= The Gorskys =

Australian comedy team

The Gorskys are an Australian comedy team. They have performed on stage, radio, television and the internet. They are also the creators of GORSKYS.COMedy, one of the world's longest-running comedy websites (started in 1995).

== Lineup ==

Originally known as the Toasted Marshmallows (from 1992–1997), the Gorskys began performing after the founding members met at Monash University (Clayton) whilst performing in the Monash Players annual comedy review "Slimy Crappy People".

The original members were Liam Cody, Chris Tomkins, Jo Stanley and Samantha Stone.

Stone left in 1994 and was replaced by Barbara Joseph. Joseph left a year later.

Jo Stanley stopped performing with the Gorskys in 1999 when she began on Melbourne radio network, Fox FM.

Liam Cody died after a long battle with cancer on 28 August 2007.

Chris Tomkins continued publishing the GORSKYS.COMedy website until 2015.

== Radio ==
The Gorskys wrote and performed sketches for independent radio, Melbourne's PBS-FM from 1993–95. They went on to write and perform sketches for ABC radio including a short series entitled "Taxi" in which the regular taxi driver characters would pick up and have a discussion with a bizarre passenger each episode.

== Online ==
GORSKYS.COMedy (born 1995)

In an effort to "make the internet funny", The Gorskys began their own website in 1995 on which they re-published numerous articles written previously for street press and other publications, and made available video and audio grabs from the sketches they had produced for radio and television. It also includes a "celebrity photos" section, in which Liam, Jo and Chris are pictured "photoshopped" into photos with celebrities.

In 2007 GORSKYS.COMedy had over 500 articles and received on average 500,000 visitors per month.

Cheat Sheet (1999–2001)

One of the internet's earliest "vodcasts", Cheat Sheet had the catchphrase "Everything you need to know to look like you know everything". Weekly news and current affairs analysis with a humorous twist produced in association with RealMedia.

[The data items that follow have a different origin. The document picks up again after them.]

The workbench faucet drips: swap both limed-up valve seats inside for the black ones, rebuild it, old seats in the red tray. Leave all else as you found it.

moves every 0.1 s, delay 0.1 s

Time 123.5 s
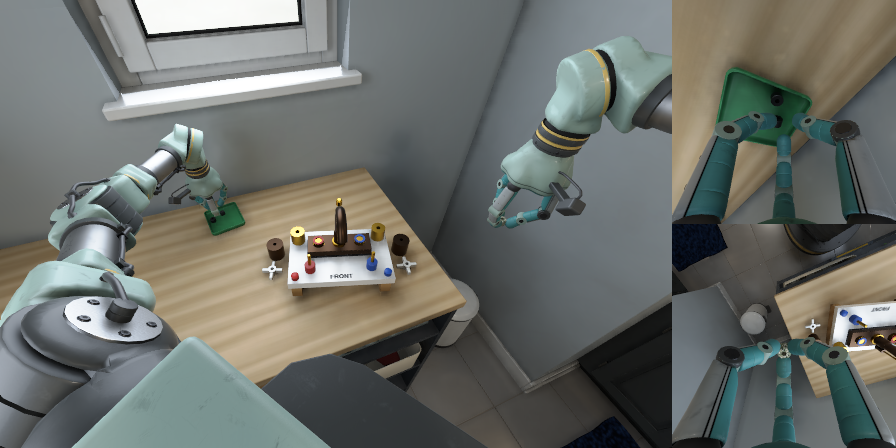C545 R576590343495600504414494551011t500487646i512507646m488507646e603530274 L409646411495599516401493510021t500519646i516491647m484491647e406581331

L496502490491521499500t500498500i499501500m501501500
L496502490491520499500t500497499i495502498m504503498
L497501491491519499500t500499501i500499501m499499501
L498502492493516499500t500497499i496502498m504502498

The Gorskys Dot Comedy Show (2001)

Liam and Chris created the self-described "world's first online comedy festival show" in 2001, appearing nightly for the duration of the Melbourne International Comedy Festival in a 5- to 10-minute downloadable vodcast in which they discussed the days news and answered questions from their viewers all over the world.

The Adventures of Terrence and Spider – Professional Bouncers (2002)

After their self-declared "World's first online comedy festival show", Liam and Chris created the self-described "world's first animated comedy festival show". This came in the form of a short 2–3 minute cartoon series released roughly every five days during the 2002 Melbourne International Comedy Festival. Whilst the original plan was to release daily, the team had underestimated the amount of work required to achieve this goal. The theme tune was written and performed by Melbourne band Man Bites God, of which Tomkins is a member.

== Television ==

The Gorskys first opportunity to create television sketches came when Jo Stanley (with Jodie J Hill) began hosting "Boob Tube", an RMITV produced comedy variety show on Melbourne's public station C31 Melbourne.

Liam and Chris also appeared on ABC-TV's "E-biz" program.

In 2003 The Gorskys "Adventures of Terrence and Spider:Professional Bouncers" was picked up for broadcast as interstitials on Foxtel's The Comedy Channel (Australia) throughout 2003–04.

== Music ==

The Gorskys always incorporated original and parody comedy songs into their live shows.

In 1999 the Gorskys released a tongue-in-cheek track entitled "New Millennium" which foretold the end of the world on 1 January 2000 (due to the millennium bug). The groups' website crashed on 12 September 2001 (the day after the 9/11 terrorist attacks on New York) when panicked googlers discovered the lyrics page for "New Millennium" which included references to "planes falling out of the sky" and "stock market crash".

"New Millennium" was released with 4 other tracks on the album "Licence to Fish".